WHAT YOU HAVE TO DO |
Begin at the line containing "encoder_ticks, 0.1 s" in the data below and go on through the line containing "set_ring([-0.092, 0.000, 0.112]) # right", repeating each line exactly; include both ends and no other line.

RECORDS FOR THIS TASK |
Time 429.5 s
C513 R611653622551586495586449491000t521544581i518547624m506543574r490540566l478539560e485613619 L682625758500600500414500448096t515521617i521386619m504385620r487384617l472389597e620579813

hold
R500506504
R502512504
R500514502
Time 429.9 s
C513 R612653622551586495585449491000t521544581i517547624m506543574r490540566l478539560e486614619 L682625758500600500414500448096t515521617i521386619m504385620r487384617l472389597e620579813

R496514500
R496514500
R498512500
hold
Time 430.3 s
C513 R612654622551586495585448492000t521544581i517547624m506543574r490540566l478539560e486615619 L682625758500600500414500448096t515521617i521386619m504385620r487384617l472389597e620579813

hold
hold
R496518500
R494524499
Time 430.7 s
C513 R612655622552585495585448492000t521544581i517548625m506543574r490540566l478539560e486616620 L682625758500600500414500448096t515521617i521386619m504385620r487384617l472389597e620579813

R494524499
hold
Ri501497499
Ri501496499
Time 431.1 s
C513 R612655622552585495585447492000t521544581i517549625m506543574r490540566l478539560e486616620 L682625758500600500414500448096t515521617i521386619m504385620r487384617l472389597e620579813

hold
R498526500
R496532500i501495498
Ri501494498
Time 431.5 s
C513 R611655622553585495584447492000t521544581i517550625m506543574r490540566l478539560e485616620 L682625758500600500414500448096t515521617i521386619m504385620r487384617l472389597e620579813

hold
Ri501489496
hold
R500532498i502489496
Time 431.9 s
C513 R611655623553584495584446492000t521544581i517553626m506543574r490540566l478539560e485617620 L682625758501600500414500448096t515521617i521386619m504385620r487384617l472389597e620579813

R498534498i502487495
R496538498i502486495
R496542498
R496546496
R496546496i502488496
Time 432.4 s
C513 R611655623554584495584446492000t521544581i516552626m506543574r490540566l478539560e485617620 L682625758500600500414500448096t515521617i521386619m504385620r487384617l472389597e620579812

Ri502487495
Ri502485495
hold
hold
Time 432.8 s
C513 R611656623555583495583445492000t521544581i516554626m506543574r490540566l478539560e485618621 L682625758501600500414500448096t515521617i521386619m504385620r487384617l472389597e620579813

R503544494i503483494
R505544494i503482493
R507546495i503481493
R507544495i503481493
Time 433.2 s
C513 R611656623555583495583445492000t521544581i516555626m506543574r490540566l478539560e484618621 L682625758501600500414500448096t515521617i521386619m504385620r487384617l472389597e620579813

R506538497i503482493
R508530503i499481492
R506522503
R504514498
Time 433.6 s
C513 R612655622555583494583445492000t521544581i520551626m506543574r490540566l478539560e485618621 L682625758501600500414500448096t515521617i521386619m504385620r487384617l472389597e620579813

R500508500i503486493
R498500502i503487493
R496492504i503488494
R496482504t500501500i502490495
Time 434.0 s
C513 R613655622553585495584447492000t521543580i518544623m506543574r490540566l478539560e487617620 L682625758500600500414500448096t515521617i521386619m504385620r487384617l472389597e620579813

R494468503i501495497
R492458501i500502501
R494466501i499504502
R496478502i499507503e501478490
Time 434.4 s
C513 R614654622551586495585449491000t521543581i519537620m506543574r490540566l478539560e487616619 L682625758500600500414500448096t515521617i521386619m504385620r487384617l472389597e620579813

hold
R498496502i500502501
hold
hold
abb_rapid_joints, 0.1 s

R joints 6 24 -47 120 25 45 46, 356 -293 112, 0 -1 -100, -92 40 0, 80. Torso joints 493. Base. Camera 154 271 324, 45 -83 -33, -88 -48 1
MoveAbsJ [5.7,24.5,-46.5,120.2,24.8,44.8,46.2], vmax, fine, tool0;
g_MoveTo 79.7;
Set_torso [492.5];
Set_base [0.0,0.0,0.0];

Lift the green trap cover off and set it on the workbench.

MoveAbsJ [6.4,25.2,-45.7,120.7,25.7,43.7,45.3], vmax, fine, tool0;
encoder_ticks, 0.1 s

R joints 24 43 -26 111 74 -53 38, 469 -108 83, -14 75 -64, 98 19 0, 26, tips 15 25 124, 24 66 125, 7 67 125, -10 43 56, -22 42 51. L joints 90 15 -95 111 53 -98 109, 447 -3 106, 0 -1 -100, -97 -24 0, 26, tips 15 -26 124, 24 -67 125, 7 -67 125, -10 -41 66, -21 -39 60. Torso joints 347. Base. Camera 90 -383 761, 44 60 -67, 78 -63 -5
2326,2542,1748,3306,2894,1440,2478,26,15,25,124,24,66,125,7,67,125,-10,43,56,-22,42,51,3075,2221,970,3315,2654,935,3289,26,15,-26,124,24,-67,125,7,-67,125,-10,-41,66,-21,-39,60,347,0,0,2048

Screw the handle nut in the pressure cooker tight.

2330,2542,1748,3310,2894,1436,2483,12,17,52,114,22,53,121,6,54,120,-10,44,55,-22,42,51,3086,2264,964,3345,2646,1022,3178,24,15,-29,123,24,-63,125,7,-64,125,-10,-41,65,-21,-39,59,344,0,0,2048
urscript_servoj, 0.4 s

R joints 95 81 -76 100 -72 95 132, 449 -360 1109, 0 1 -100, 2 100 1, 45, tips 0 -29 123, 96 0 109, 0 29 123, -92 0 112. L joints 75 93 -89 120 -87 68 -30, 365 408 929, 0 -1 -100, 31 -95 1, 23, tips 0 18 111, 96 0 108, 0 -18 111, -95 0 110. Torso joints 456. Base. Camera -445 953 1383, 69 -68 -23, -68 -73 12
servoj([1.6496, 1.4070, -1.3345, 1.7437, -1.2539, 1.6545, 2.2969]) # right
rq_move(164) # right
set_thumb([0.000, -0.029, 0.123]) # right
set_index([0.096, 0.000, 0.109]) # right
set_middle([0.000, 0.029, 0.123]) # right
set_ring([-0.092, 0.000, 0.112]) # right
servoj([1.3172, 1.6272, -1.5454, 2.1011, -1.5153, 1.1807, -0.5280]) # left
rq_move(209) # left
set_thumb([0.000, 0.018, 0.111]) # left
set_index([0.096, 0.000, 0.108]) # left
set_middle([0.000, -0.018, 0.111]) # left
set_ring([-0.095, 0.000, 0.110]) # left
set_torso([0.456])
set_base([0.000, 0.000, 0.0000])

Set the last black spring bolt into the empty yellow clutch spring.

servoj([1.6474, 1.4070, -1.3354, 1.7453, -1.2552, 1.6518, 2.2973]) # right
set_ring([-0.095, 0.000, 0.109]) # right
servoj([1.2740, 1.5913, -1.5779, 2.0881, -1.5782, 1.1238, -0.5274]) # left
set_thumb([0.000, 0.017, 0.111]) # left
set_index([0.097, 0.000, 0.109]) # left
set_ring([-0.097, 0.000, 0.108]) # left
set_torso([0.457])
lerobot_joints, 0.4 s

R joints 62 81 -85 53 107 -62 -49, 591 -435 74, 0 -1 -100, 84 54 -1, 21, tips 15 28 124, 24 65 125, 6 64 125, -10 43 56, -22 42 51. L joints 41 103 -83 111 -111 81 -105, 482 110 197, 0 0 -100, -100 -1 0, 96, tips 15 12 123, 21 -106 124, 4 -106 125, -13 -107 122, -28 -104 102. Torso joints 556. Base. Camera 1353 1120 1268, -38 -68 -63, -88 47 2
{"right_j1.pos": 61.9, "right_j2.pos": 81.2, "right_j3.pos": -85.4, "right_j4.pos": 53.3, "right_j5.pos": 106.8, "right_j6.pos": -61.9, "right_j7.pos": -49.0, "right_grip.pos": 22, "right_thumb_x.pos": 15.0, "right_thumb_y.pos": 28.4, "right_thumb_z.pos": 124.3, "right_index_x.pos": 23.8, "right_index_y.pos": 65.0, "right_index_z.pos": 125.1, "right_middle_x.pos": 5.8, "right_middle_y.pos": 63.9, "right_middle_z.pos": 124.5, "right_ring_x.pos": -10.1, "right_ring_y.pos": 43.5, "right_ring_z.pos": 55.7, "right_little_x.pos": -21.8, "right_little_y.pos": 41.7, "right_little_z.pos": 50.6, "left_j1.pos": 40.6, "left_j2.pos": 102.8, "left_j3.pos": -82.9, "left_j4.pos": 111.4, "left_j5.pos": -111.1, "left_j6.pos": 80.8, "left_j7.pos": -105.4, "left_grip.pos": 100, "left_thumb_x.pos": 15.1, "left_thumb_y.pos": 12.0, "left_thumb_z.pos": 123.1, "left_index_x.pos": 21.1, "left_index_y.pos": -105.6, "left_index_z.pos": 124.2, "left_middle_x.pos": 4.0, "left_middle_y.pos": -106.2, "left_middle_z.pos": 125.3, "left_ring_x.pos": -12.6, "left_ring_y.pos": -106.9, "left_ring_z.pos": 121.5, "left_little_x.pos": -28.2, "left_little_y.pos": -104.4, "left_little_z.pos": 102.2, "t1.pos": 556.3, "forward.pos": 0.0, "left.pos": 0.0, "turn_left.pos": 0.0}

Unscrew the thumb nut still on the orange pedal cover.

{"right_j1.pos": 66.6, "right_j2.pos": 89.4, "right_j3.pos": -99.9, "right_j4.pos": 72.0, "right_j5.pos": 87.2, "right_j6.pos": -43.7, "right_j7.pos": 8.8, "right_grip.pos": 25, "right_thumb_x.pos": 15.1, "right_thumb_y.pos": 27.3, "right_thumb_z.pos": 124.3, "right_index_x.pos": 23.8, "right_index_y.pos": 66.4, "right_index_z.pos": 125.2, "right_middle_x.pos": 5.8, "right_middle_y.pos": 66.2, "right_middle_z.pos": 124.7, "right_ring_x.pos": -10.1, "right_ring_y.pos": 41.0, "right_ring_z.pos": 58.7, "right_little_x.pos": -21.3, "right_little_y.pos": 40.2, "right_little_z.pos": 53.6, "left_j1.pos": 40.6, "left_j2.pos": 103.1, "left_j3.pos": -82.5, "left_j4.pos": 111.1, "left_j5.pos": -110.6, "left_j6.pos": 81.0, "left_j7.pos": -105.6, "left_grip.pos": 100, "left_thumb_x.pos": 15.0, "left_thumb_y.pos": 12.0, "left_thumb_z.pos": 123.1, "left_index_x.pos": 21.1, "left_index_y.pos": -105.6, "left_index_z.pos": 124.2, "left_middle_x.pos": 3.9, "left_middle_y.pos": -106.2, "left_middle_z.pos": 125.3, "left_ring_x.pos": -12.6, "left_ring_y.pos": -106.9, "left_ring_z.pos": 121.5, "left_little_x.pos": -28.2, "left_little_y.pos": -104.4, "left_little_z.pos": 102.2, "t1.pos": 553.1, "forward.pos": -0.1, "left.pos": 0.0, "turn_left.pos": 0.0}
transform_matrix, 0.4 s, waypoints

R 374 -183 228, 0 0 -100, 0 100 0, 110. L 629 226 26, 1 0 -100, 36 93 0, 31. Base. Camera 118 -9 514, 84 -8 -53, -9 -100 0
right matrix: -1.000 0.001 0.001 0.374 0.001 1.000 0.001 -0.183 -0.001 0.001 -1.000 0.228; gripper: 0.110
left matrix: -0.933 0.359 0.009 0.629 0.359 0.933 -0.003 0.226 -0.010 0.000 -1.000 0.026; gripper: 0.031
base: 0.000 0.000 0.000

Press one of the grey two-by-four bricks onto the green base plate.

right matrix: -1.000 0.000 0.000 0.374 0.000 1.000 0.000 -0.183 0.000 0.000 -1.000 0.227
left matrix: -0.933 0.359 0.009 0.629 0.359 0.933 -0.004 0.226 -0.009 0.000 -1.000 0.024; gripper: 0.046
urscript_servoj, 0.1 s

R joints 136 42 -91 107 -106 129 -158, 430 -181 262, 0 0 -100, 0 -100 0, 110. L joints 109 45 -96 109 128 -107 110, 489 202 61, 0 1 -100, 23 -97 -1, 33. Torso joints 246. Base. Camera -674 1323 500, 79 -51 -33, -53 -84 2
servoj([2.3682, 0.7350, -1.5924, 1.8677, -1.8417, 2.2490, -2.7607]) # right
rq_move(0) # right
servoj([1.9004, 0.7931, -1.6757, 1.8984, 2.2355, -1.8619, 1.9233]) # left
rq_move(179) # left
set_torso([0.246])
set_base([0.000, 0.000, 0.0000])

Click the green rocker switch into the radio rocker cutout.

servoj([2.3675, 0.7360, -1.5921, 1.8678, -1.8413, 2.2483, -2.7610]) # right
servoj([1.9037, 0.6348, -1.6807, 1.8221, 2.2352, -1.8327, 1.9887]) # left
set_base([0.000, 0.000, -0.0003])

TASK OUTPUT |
encoder_ticks, 0.1 s

R joints 24 43 -26 111 74 -53 38, 469 -108 83, -14 75 -64, 98 19 0, 26, tips 15 25 124, 24 66 125, 7 67 125, -10 43 56, -22 42 51. L joints 90 15 -95 111 53 -98 109, 447 -3 106, 0 -1 -100, -97 -24 0, 26, tips 15 -26 124, 24 -67 125, 7 -67 125, -10 -41 66, -21 -39 60. Torso joints 347. Base. Camera 90 -383 761, 44 60 -67, 78 -63 -5
2326,2542,1748,3306,2894,1440,2478,26,15,25,124,24,66,125,7,67,125,-10,43,56,-22,42,51,3075,2221,970,3315,2654,935,3289,26,15,-26,124,24,-67,125,7,-67,125,-10,-41,66,-21,-39,60,347,0,0,2048

Screw the handle nut in the pressure cooker tight.

2330,2542,1748,3310,2894,1436,2483,12,17,52,114,22,53,121,6,54,120,-10,44,55,-22,42,51,3086,2264,964,3345,2646,1022,3178,24,15,-29,123,24,-63,125,7,-64,125,-10,-41,65,-21,-39,59,344,0,0,2048
urscript_servoj, 0.4 s

R joints 95 81 -76 100 -72 95 132, 449 -360 1109, 0 1 -100, 2 100 1, 45, tips 0 -29 123, 96 0 109, 0 29 123, -92 0 112. L joints 75 93 -89 120 -87 68 -30, 365 408 929, 0 -1 -100, 31 -95 1, 23, tips 0 18 111, 96 0 108, 0 -18 111, -95 0 110. Torso joints 456. Base. Camera -445 953 1383, 69 -68 -23, -68 -73 12
servoj([1.6496, 1.4070, -1.3345, 1.7437, -1.2539, 1.6545, 2.2969]) # right
rq_move(164) # right
set_thumb([0.000, -0.029, 0.123]) # right
set_index([0.096, 0.000, 0.109]) # right
set_middle([0.000, 0.029, 0.123]) # right
set_ring([-0.092, 0.000, 0.112]) # right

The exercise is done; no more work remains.